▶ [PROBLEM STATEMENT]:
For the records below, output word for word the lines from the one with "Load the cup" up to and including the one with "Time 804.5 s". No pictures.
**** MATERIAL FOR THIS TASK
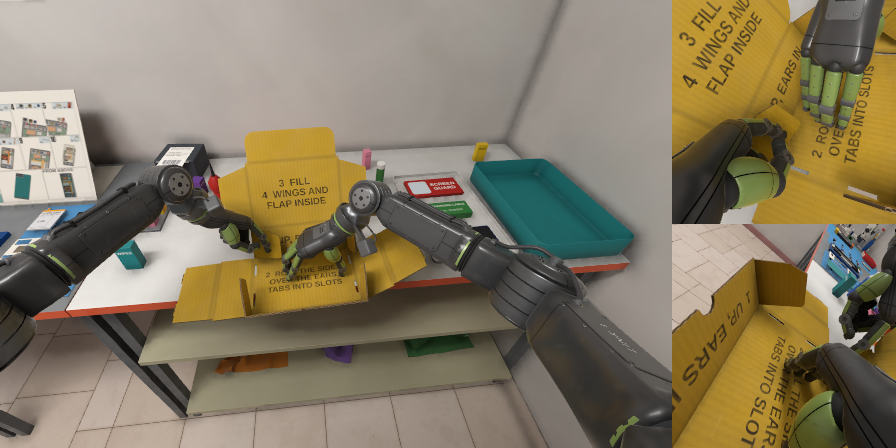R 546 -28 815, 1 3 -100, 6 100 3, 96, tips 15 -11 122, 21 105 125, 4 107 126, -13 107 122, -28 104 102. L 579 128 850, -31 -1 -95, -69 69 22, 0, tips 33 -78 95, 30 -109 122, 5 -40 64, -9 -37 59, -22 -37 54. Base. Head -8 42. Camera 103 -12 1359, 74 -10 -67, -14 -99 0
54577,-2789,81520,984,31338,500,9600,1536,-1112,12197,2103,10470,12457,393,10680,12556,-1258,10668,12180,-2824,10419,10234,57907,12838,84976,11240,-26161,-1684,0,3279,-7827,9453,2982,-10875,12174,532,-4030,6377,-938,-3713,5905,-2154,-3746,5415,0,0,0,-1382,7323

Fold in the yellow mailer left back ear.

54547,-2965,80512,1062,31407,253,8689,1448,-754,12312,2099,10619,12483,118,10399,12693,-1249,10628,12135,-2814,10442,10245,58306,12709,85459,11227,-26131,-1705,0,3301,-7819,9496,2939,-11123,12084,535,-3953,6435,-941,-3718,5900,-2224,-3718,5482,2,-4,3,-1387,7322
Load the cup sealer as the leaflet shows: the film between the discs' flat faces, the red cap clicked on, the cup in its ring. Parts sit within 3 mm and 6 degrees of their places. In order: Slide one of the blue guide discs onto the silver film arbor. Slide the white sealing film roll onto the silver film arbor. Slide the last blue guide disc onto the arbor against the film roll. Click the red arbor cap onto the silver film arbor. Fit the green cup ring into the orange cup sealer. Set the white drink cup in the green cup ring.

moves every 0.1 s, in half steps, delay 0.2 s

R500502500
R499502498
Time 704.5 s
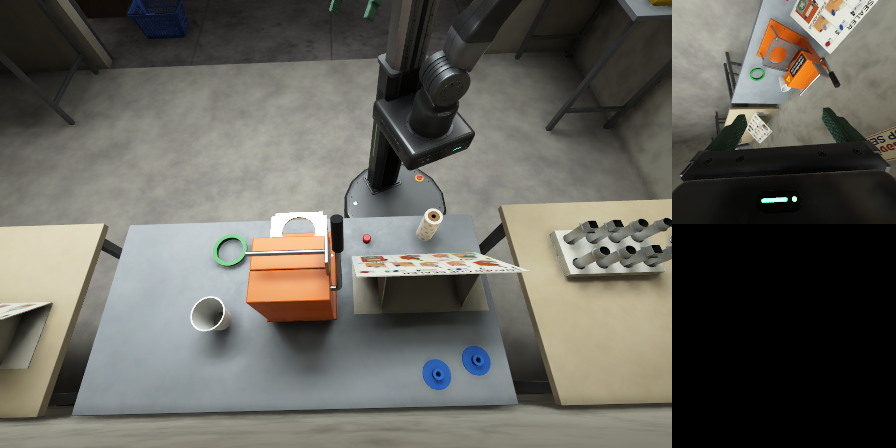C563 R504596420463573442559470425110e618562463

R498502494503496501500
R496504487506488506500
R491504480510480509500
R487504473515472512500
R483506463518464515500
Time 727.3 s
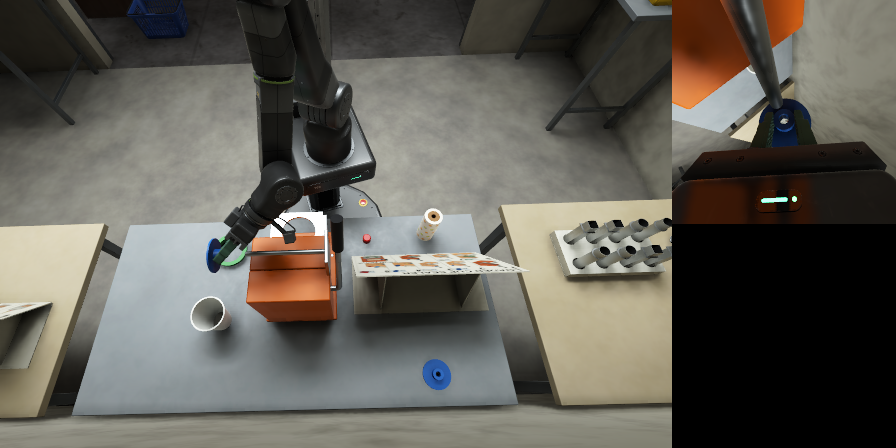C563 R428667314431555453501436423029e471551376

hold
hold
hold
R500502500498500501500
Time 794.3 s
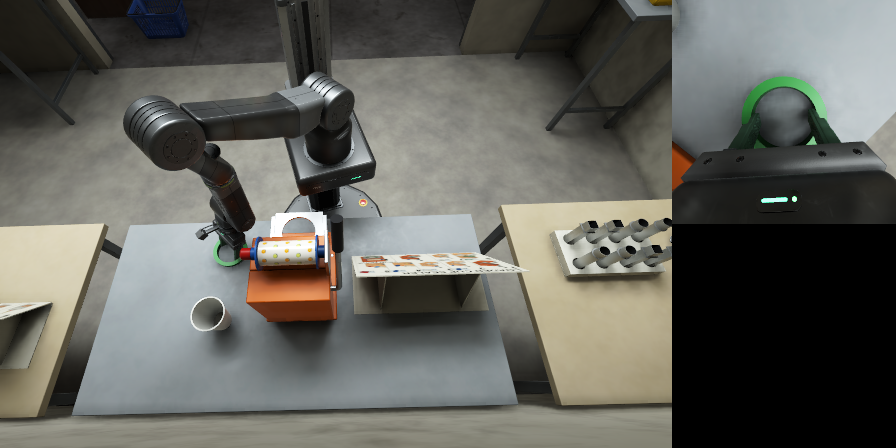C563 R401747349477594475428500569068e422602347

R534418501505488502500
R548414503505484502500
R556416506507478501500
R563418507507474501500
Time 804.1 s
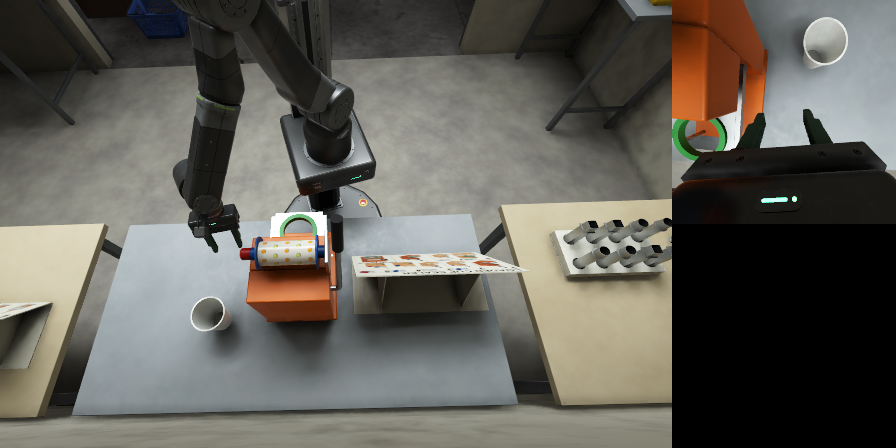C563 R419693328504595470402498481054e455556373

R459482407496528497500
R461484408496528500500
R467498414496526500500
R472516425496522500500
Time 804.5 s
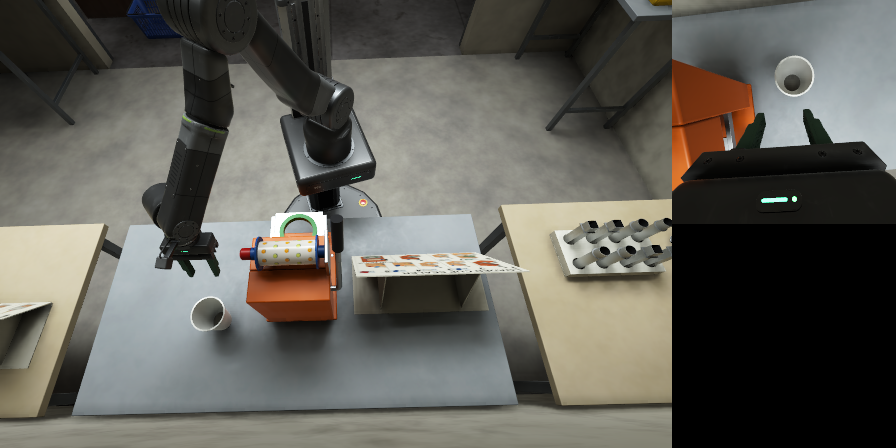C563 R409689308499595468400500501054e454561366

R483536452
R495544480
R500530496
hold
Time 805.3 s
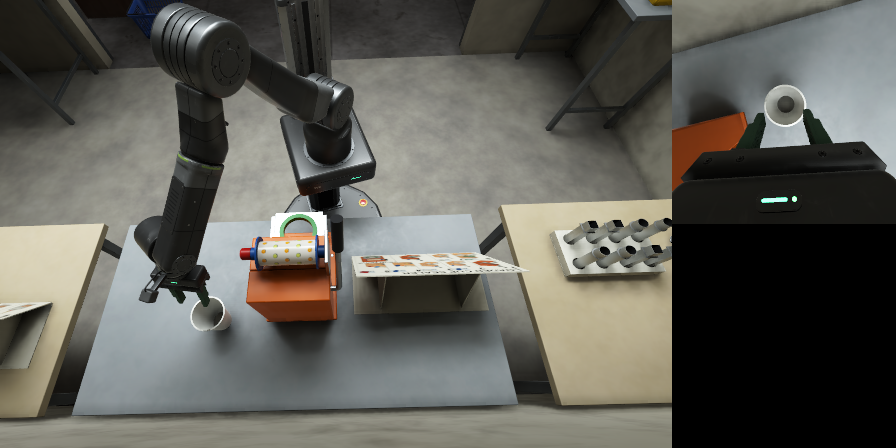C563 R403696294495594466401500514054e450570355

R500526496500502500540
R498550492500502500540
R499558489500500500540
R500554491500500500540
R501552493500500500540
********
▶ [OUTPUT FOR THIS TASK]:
Load the cup sealer as the leaflet shows: the film between the discs' flat faces, the red cap clicked on, the cup in its ring. Parts sit within 3 mm and 6 degrees of their places. In order: Slide one of the blue guide discs onto the silver film arbor. Slide the white sealing film roll onto the silver film arbor. Slide the last blue guide disc onto the arbor against the film roll. Click the red arbor cap onto the silver film arbor. Fit the green cup ring into the orange cup sealer. Set the white drink cup in the green cup ring.

moves every 0.1 s, in half steps, delay 0.2 s

R500502500
R499502498
Time 704.5 s
C563 R504596420463573442559470425110e618562463

R498502494503496501500
R496504487506488506500
R491504480510480509500
R487504473515472512500
R483506463518464515500
Time 727.3 s
C563 R428667314431555453501436423029e471551376

hold
hold
hold
R500502500498500501500
Time 794.3 s
C563 R401747349477594475428500569068e422602347

R534418501505488502500
R548414503505484502500
R556416506507478501500
R563418507507474501500
Time 804.1 s
C563 R419693328504595470402498481054e455556373

R459482407496528497500
R461484408496528500500
R467498414496526500500
R472516425496522500500
Time 804.5 s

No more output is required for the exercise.